To proceed, spring, or rise, as a consequence, from facts, arguments, premises, combination of circumstances, consultation, thought, or endeavor.

Pleasure and peace do naturally result from a holy and good life. Tillotson.

Resulting trust Law, a trust raised by implication for the benefit of a party granting an estate. The phrase is also applied to a trust raised by implication for the benefit of a party who advances the purchase money of an estate, etc. Bouvier. -- Resulting use Law, a use which, being limited by the deed, expires or can not vest, and thence returns to him who raised it. Bouvier.

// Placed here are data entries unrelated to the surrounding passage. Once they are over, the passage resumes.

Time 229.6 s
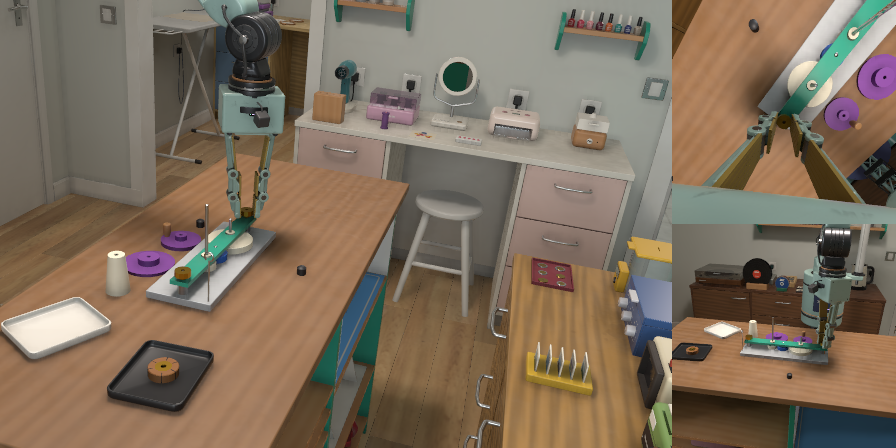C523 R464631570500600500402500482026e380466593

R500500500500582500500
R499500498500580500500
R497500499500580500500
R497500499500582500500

Syn. -- To proceed; spring; rise; arise; ensue; terminate.

 

© Webster 1913.


Re*sult" (?), n.

1.

A flying back; resilience.

[Obs.]

Sound is produced between the string and the air by the return or the result of the string. Bacon.

2.

That which results; the conclusion or end to which any course or condition of things leads, or which is obtained by any process or operation; consequence or effect; as, the result of a course of action; the result of a mathematical operation.

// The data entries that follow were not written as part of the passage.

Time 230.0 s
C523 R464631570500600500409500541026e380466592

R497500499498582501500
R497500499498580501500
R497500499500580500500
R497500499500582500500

If our proposals once again were heard, We should compel them to a quick result. Milton.

3.

The decision or determination of a council or deliberative assembly; a resolve; a decree.

Then of their session ended they bid cry With trumpet's regal sound the great result. Milton.

Syn. -- Effect; consequence; conclusion; inference; issue; event. See Effect.

 

© Webster 1913.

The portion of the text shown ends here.